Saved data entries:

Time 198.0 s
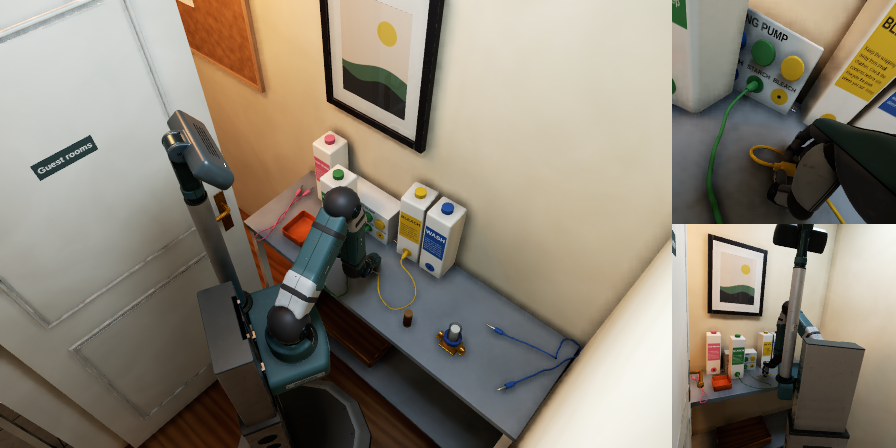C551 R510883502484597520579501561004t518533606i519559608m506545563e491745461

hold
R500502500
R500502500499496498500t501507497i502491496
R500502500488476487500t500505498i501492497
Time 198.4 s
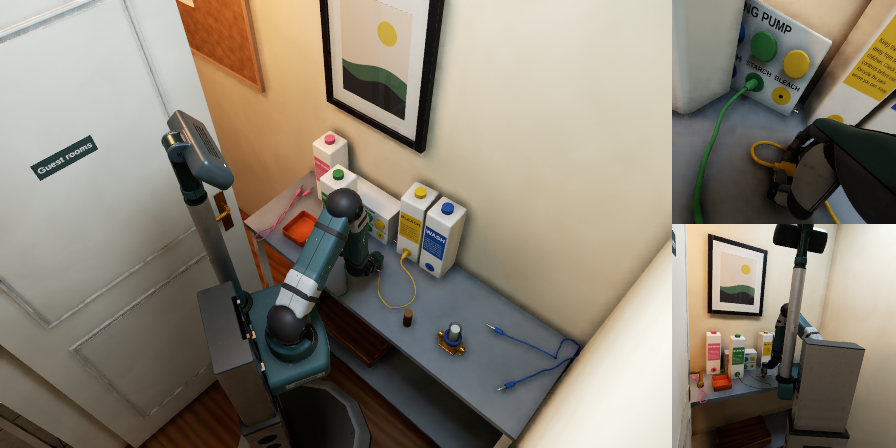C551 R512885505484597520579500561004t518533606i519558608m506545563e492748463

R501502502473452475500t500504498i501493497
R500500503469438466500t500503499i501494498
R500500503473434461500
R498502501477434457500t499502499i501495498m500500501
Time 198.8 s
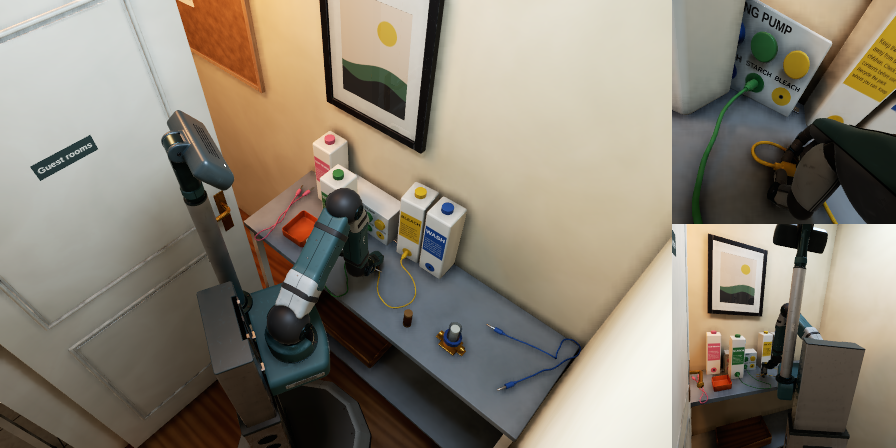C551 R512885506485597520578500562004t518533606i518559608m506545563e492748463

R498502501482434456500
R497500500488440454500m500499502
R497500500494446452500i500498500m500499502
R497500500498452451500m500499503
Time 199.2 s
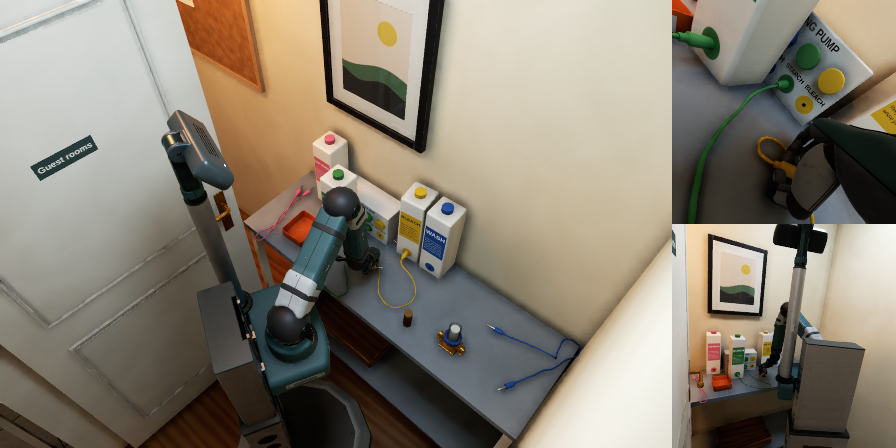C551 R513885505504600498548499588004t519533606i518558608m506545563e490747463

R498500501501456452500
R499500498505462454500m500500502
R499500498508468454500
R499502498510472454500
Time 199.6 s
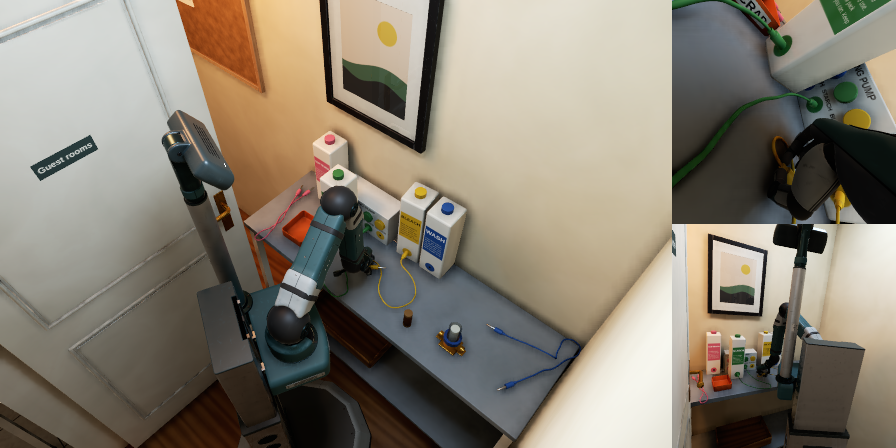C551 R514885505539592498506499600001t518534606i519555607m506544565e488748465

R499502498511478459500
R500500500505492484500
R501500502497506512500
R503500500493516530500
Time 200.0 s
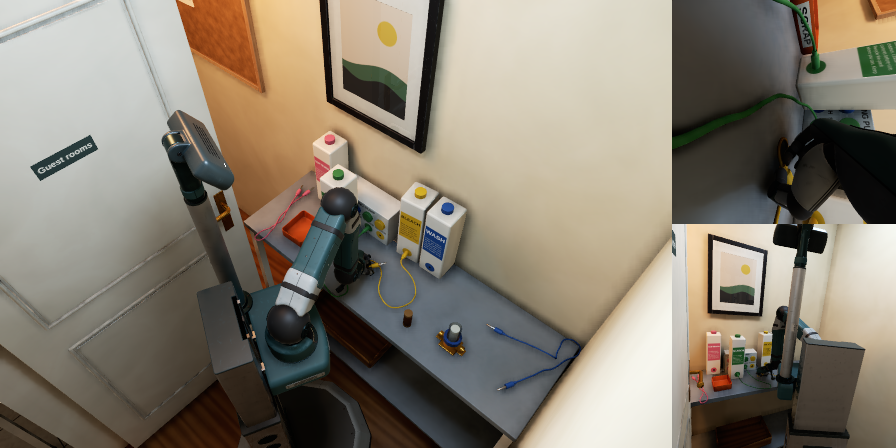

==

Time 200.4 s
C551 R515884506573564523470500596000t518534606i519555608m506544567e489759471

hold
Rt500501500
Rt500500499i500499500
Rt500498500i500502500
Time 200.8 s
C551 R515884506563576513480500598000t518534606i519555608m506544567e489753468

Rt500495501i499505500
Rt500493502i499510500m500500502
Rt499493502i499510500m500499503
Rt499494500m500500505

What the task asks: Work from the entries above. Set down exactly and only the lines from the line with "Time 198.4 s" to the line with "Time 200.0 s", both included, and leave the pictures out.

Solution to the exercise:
Time 198.4 s
C551 R512885505484597520579500561004t518533606i519558608m506545563e492748463

R501502502473452475500t500504498i501493497
R500500503469438466500t500503499i501494498
R500500503473434461500
R498502501477434457500t499502499i501495498m500500501
Time 198.8 s
C551 R512885506485597520578500562004t518533606i518559608m506545563e492748463

R498502501482434456500
R497500500488440454500m500499502
R497500500494446452500i500498500m500499502
R497500500498452451500m500499503
Time 199.2 s
C551 R513885505504600498548499588004t519533606i518558608m506545563e490747463

R498500501501456452500
R499500498505462454500m500500502
R499500498508468454500
R499502498510472454500
Time 199.6 s
C551 R514885505539592498506499600001t518534606i519555607m506544565e488748465

R499502498511478459500
R500500500505492484500
R501500502497506512500
R503500500493516530500
Time 200.0 s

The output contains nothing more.